Table 1. Main printing parameters adopted.

Figure 6 shows the printed lattice structures SC-BCC, SC- BCC-FCC, and the structure with mixed cells previously discussed.

Fig. 6.

Lattice structures obtained with 3D Anycubic Chiron printer: SC-BCC (at left), SC-BCC-FCC (at center), Mixed-cells lattice (at right).

The lattice structures were manufactured by enabling the control of the acceleration and variability of the feedback of the head (nozzle). Z Hop was also been enabled during print retraction and cooling. These settings, together with the arrangement of the printing parameters used, make possible to limit only to the “Layer thickness” and the “Feedback velocity”, the variations of the printing parameters necessary during prints without support with PET-G material. Among the printing parameters adopted, these, in fact, were the most critical ones for the accuracy of the printed models as the environmental conditions of temperature and humidity varied.

Using the printing parameters shown in Table 1, it was possible to optimize the values of the “Layer thickness” and the “Feedback velocity” as temperature and humidity changed (Fig. 7). The values shown in Fig. 7 allow to print the structures with considerable accuracy (see 3.2 subsection), without suffering appreciable flexural effects due to overhang.

Fig.7.

Printing parameters: (a) Layer thickness; (b) Feedback velocity.

The dimensions of the unit cells (20 × 20 × 20 mm) and the geometric layout adopted in the printed lattice structures ensure that the sections of the structure always have inclinations less than or equal to 45°. In particular, the inclined struts inside the cube are inclined respectively at angles of 35. 26° (Fig. 8a) and 45° (Fig. 8b).

Fig.8.

Inclined struts inside the unit cell: (a) 35.26° inclined struts; (b) 45° inclined struts.

3.2 Dimensional Assessment of 3D Printed Cellular Structures

Three special Azure Kinect DK sensors, equipped with advanced artificial intelligence system, were used to detect and quantify with high accuracy printing errors on the above-mentioned lattice structures (Fig. 9). Each Kinect sensor contains a depth sensor, camera and orientation sensor and, thus, is a compact “all-in-one” device usable with multiple modes by compiling the appropriate subroutines in Matlab environment.
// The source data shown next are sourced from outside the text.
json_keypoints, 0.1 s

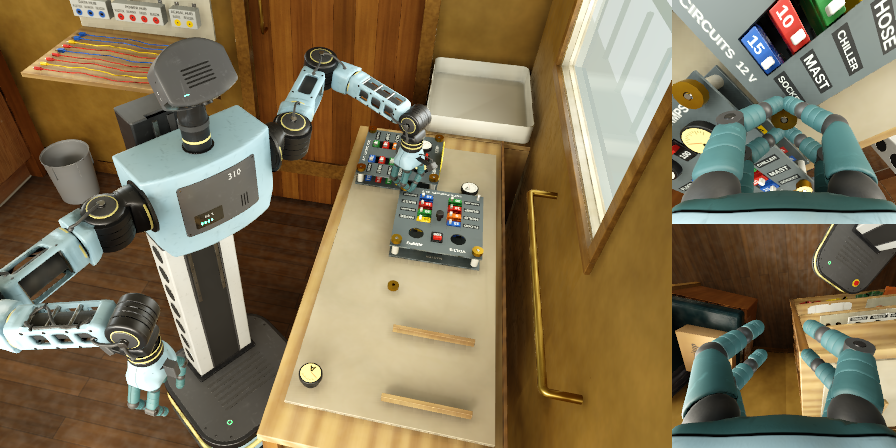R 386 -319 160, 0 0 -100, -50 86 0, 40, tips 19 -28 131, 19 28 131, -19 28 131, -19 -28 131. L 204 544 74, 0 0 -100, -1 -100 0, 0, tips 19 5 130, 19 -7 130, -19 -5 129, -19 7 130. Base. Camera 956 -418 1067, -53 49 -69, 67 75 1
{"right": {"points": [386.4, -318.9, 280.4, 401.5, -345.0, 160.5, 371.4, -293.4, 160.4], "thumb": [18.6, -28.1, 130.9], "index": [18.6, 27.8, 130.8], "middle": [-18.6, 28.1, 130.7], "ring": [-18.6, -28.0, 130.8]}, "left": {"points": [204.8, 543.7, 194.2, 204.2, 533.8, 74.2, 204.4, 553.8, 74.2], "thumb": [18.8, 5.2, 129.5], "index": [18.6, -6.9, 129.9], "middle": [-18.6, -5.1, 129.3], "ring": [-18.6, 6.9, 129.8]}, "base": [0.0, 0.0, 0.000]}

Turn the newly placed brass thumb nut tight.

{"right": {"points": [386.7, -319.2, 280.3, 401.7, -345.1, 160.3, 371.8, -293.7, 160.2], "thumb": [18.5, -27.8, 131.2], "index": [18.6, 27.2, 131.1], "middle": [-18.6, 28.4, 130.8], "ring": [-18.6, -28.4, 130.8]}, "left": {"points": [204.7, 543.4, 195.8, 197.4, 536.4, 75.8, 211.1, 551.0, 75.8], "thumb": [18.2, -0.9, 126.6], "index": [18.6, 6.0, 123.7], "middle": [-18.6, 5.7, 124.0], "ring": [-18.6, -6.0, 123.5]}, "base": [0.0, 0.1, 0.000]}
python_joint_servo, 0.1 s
The most complete and accurate acquisitions (accuracy of 0.01 mm) were obtained by arranging 3 DK sensors at 120° around each printed structure (Fig. 9b).

Fig. 9.

(a) Azure Kinetic DK sensors acquisition system setup; (b) acquisition layout.

The acquisition with the three special Azure Kinect DK sensors has made possible to evaluate the printing errors for all the lattice structures manufactured. Figure 10 shows the comparison, in terms of dimensional deviation, between the proposed lattice with mixed cells structure printed with Anycubic Chiron printer using the PET-G and the designed STL model relative to the mixed-cells structure.

Fig. 10.

Dimensional deviation between the printed structure and the STL model.

In detail, it was found that the maximum error occurs on the struts of the upper zone, which were printed last. In particular, the maximum positive errors (dimensions greater than the design ones) of magnitude equal to 0.22 mm occurred on the horizontal struts of the ends of the cubic structure, while the negative ones (dimensions smaller than the design ones) of magnitude equal to −0.12 mm occurred on the struts inclined by 45° in the central area of the cube (Fig. 10).

4 Conclusions

High porosity lattice structures for AM were analyzed in terms of stiffness and printability. Appropriate geometrical configurations of the unit cells with low strut size in relation to cell size have proven a satisfactory performance in terms of stiffness and accuracy in printing. The hybrid structure proposed can further reduce the overall weight with a limited decrease of stiffness. With the approach suggested in this study, potentially, the different type of unit cells should be easily arranged as required and the percentage of lighter unit cells can be varied, according to the final geometry of the part, considered that libraries of the basic unit cells could also be made available. As for manufacturing, support-less 3D printing has shown to be advantageous in terms of material as well preserving the dimensional accuracy of the produced parts.